Prateek was advised by his financial planner to start his retirement plan. The adviser recommended a couple of sector funds that he claimed would help Prateek build a substantial nest egg. As Prateek was just 27 years, he readily accepted the recommendations. But during the market crash of 2007-2008, he found his investment value had crashed substantially. As a result, Prateek panicked and stopped further investments. Not only that, he sold off his investments thereby suffering heavy losses. What was Prateek’s mistake? For one, he did not spend time understanding himself. He did not devote time to find out how sector funds work and their risks. Remember sector funds are very volatile. While they do well in short-term, over the long-term you can end up losing money. As retirement planning is a long-term goal, these funds were totally inappropriate for his needs. Instead he should have opted for diversified equity funds that are less risky but can generate high returns over the long term.
c. Diversify your investments: One of the key mistakes most investors make is to focus on investing only in the investment options that are ‘hot’. They ignore the other options that are not much in demand. However they don’t realize that all asset classes have their cycles. Whatever is hot today, goes out of favor after some time. This is when their investment loses in value. Hence in order to protect this downturn, it is essential for all the investors to diversify their investments.
Sunil was young, yuppie executive. He had dreams of becoming rich. He earned a monthly pay of Rs. 50,000. With the stock markets zooming sky high, he put all the savings into stocks, with a very high concentration on small and mid-caps. But with the recent market crash, Sunil lost all his money. Besides most of his stocks turned illiquid as they were small and mid-caps. Sunil was left totally broke. The main reason for Sunil’s problem was his excess focus on stocks, particularly small and mid-caps. In short-term, stocks can be very volatile, making you lose all your capital. Besides mid and small-cap stocks are potentially rewarding but also extremely risky. They can turn illiquid very soon. Hence it is important not to put all your eggs in on basket. Had Sunil divided his savings amongst debt, gold, realty and stocks, he would have saved himself.

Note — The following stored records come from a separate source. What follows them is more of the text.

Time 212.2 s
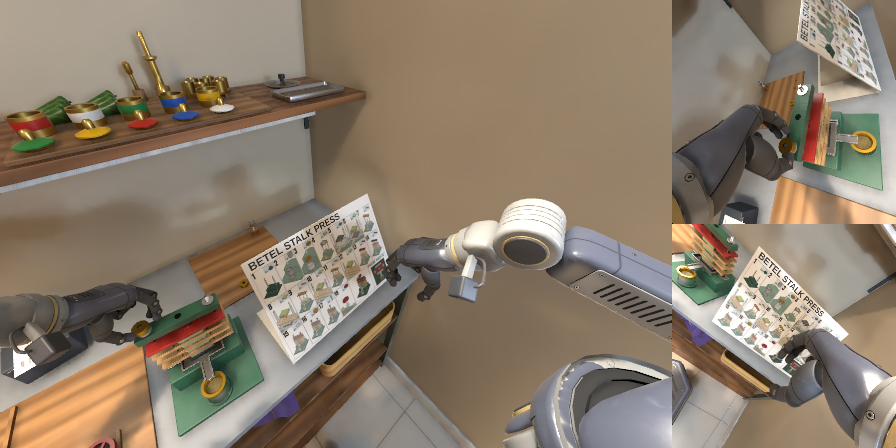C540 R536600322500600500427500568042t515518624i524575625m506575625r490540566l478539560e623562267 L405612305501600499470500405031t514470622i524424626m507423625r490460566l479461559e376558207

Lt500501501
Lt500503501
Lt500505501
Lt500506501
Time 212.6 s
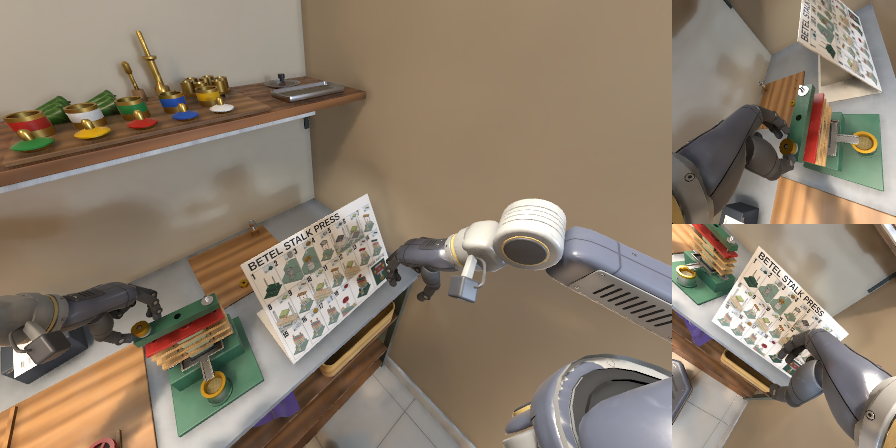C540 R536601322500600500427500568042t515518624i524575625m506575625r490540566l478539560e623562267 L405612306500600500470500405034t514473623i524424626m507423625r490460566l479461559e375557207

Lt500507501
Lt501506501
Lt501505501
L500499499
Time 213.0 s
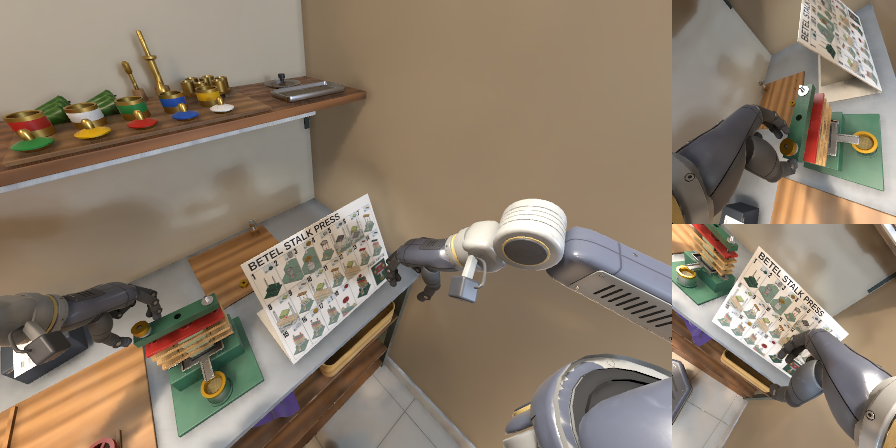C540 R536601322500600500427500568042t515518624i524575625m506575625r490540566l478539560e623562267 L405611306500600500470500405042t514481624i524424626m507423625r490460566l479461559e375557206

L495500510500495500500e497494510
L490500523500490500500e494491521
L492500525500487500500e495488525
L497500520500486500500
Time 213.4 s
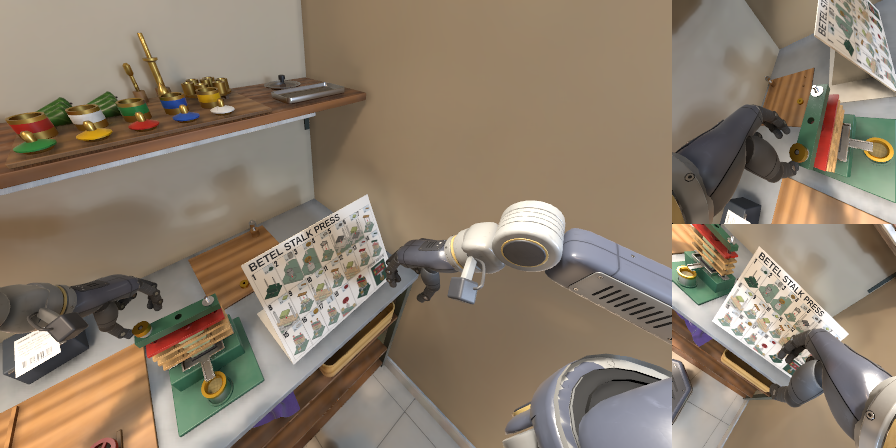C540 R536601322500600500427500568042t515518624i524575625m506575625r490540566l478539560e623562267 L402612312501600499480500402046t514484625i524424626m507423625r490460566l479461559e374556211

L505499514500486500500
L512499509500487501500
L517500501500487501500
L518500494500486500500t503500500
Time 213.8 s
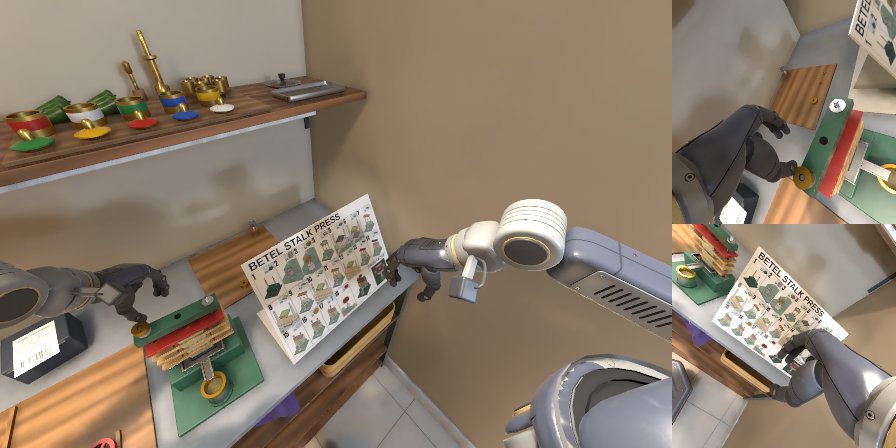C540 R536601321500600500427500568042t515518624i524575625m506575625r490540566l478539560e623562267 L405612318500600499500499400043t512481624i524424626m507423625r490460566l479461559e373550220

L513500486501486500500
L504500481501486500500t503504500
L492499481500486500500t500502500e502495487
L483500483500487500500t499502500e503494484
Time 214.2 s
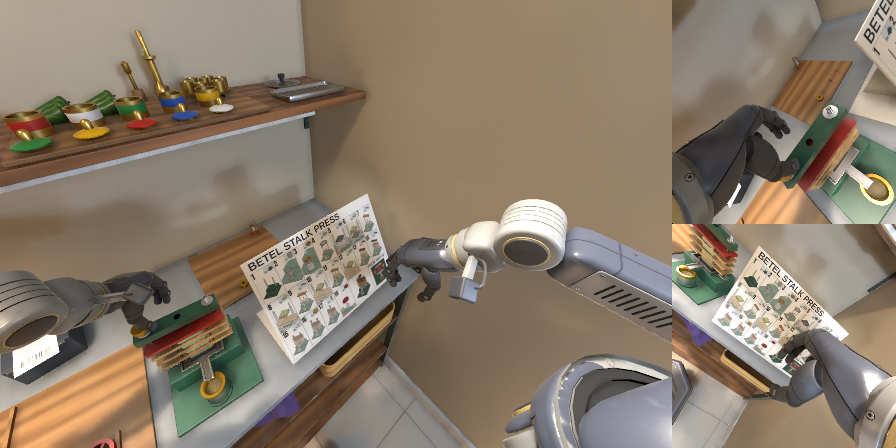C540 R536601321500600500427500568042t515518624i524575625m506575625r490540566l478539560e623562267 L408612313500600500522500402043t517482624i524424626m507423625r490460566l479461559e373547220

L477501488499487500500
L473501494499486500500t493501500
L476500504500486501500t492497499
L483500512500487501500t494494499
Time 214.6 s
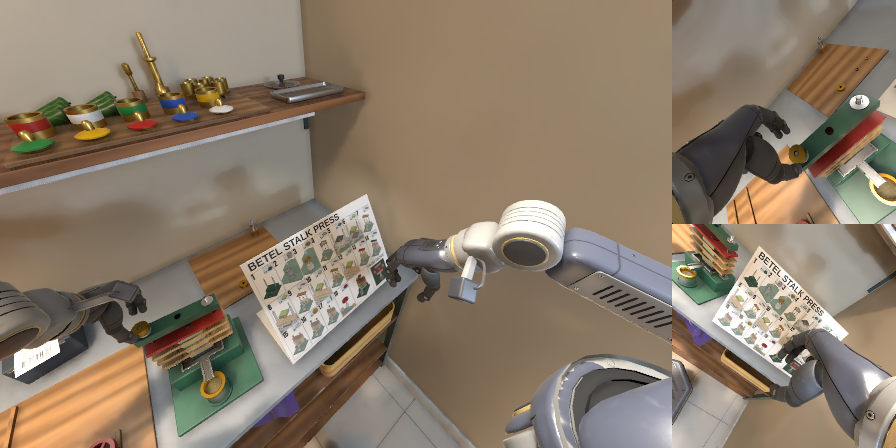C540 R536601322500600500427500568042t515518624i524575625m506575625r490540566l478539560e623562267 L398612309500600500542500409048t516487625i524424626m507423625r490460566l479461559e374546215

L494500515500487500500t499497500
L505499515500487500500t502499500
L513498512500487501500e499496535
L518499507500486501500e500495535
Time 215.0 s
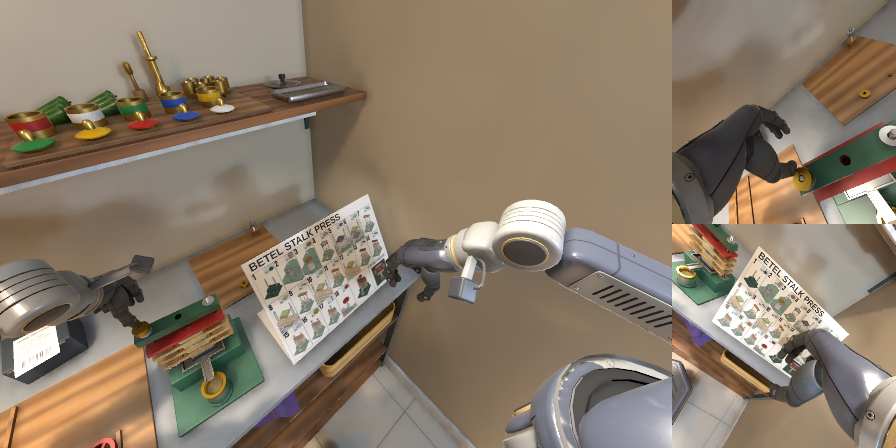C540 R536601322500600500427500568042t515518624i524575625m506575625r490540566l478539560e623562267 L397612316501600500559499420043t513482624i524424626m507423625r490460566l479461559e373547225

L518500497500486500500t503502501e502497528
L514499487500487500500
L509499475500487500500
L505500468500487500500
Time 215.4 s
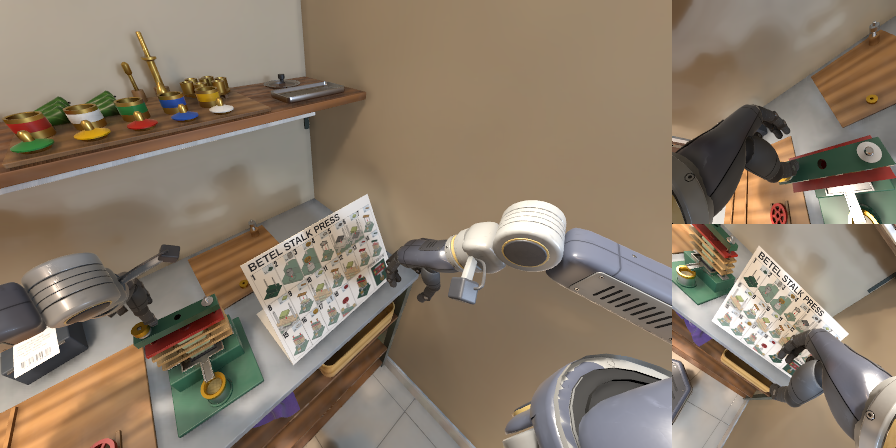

d. Insure yourself: Simply investing is enough. It is also important to ensure that this investment is fully protected against any unforeseen events like death, loss of employment, accidents, or even natural disasters like floods, earthquakes etc. These types of disasters can end up destroying the total worth of the investments. Hence it is essential for every investor to take adequate insurance to protect their investments.
Prachi was saving money to buy a car. She had long dreamt of owning a Mercedes. But suddenly one fine day, she met with a severe accident. As a result she had to stop working. Since she had started working for just 3 months before the accident, he employer did not pay her for her absence from work. To pay for her medical expenses, Prachi had to liquidate her savings, since she did not have the suitable medical insurance. So the moral of the story: Insure yourself.
To achieve any objective, every investor must plan his finances in line with his goal, risk appetite and time horizon to reach the goal. Selecting suitable investment options will help the investors reach their financial goals without any pitfalls.